XCV
Étendue, l'album de famille contre elle, roulant et déroulant un ruban comme une malade oisive dans son lit, elle jouait avec son ruban, seule avec le bruit de la mer, seule avec son ruban. Le jetant soudain, elle ouvrit l'album, un volume massif, bardé de ferrures, relié de cuir et de velours, le feuilleta. Assise auprès d'un guéridon festonné, une arrière-grand-mère en crinoline, l'œil dur, armée d'une Bible maintenue entrouverte par l'index. Un petit grand-oncle colonel, accoudé à une colonne torse, debout et malin devant un palmier peint sur une toile de fond, les jambes désinvoltes et croisées, un pied mutin reposant sur sa pointe. Elle à six mois, bébé bien nourri, honorable et gai sur son coussin. Papa recevant un diplôme de docteur honoris causa. Oncle Agrippa présidant une réunion du Consistoire de l'Eglise nationale protestante. Elle à treize ans, en chaussettes et mollets nus. Cousin Aymon, ministre à Paris, en compagnie du personnel de la légation. Tantlérie prenant le thé avec une grande dame anglaise. Une garden-party chez Tantlérie.
Elle referma l'album, assujettit les languettes d'argent, porta un chocolat à sa bouche, en laissa fondre la boueuse amertume. Toute la bonne société de Genève y était, à cette garden-party. Des gens sympathiques, distingués. Elle tourmenta ses cheveux, les boucla, les déboucla. Les coins de ses lèvres s'abaissèrent en une grimace enfantine, son diaphragme se contracta et l'air contenu dans ses poumons sortit brusquement. Bref, un sanglot. Dehors, immortelle, la mer.

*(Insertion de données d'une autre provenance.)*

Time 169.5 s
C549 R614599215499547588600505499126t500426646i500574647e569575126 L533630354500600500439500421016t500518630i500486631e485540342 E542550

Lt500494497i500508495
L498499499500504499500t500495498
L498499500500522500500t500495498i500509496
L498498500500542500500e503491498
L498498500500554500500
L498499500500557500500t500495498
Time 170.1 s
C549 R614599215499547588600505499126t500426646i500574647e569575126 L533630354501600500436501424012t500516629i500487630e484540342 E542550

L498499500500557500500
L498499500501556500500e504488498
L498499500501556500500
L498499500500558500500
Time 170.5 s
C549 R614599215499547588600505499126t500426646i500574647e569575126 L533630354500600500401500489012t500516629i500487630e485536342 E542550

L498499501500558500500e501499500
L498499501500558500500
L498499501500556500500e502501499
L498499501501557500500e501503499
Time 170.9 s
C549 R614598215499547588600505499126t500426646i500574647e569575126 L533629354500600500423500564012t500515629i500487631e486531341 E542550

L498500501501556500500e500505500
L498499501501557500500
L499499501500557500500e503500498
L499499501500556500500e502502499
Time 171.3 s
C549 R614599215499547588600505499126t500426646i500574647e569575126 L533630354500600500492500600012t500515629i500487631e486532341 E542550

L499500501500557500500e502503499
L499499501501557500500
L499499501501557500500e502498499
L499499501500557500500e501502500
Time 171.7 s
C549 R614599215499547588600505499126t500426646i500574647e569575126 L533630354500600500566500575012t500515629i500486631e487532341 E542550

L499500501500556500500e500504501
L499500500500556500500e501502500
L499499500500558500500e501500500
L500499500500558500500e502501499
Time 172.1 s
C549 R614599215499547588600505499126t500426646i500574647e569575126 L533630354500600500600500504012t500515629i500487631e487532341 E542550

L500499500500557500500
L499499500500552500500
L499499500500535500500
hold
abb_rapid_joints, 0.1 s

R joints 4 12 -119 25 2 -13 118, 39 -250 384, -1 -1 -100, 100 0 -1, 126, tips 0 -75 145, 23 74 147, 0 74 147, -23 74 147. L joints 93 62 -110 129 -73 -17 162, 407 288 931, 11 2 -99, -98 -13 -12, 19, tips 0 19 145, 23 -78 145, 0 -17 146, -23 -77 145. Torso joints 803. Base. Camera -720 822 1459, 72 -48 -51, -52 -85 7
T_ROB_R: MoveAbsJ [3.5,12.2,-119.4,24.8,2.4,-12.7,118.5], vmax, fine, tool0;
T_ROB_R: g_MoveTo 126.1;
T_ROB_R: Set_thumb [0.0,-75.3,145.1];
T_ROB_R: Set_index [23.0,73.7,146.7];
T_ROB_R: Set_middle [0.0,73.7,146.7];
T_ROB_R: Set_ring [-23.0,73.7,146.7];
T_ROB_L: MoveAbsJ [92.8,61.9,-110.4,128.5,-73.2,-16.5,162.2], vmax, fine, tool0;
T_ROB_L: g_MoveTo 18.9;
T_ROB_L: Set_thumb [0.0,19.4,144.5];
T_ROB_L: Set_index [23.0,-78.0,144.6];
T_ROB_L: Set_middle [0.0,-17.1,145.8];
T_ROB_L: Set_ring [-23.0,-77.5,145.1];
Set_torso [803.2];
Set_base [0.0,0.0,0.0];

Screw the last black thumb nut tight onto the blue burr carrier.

Ô la montagne en Suisse, les séjours à la montagne en été, avec Éliane. Étendues sous un sapin bourdonnant, se tenant par la main, leur bonheur d'écouter les coups lointains, coups battus par quelque paysan sur une faux, coups martelés pour affûter la lame, coups réguliers, venus à travers l'air de diamant, clairs et sonnants dans le grand soleil d'été, rassurants. Ô sa montagne où tout vivait dans le grand été, les insectes travaillant sous le soleil, leur activité, les petits à nourrir, les fourmis pressées, les hommes simples et forts qui fauchaient, simples et bons avec leurs longues moustaches, qui fauchaient, travailleurs, honnêtes montagnards suisses, simples et sûrs, chrétiens.
Elle éteignit, se mit sur le côté, sentit une odeur de poussière et de fort soleil, revit le grenier de Tantlérie où, pendant les vacances, elle et sa sœur étaient en secret de grandes actrices en vieilles robes dénichées dans des malles, maigres adolescentes trop vite grandies, déclamant une tragédie avec des gestes mourants, des râles de passion, elle Phèdre rauque d'amour, Éliane loyal Hippolyte, et soudain des rires fous, rires de jeunesse. Elle ralluma pourvoir l'heure. Minuit bientôt et pas sommeil. Elle reprit la photographie d'elle à treize ans, l'examina. Attirante, cette fillette avec ses boucles et son grand nœud de ruban.
Dans la salle de bains, en courte jupe de tennis et maillot moulant ses seins fastueux, mollets nus, chaussettes et souliers de tennis, elle farda ses lèvres et ses yeux, mouilla ses cheveux, se confectionna des anglaises, noua un large ruban bleu dans ses cheveux, recula pour mieux se voir dans la glace. Cette fillette maquillée était troublante. Elle s'assit, croisa ses jambes, pointa sa langue, humecta sa lèvre supérieure, croisa plus haut ses jambes.
Non, non, murmura-t-elle, et elle se leva brusquement, ôta son maquillage, défit ses boucles, se débarrassa du déguisement enfantin, s'immobilisa. Oui, aller lui parler, tout lui avouer, se libérer. Indigne de lui avoir caché cela pendant si longtemps. Recoiffée, elle passa une robe de chambre et des sandales blanches, se parfuma pour se donner du courage, alla demander conseil à la glace.